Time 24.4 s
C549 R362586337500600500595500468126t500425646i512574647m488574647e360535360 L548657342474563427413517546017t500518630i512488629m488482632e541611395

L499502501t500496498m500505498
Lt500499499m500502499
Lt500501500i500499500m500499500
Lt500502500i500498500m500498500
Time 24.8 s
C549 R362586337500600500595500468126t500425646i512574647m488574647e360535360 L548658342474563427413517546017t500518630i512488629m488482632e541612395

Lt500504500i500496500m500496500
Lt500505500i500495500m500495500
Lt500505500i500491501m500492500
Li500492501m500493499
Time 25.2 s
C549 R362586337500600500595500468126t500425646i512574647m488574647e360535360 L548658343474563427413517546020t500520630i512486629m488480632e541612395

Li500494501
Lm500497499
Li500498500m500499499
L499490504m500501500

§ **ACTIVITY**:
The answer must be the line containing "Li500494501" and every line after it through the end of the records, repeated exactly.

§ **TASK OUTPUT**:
Li500494501
Lm500497499
Li500498500m500499499
L499490504m500501500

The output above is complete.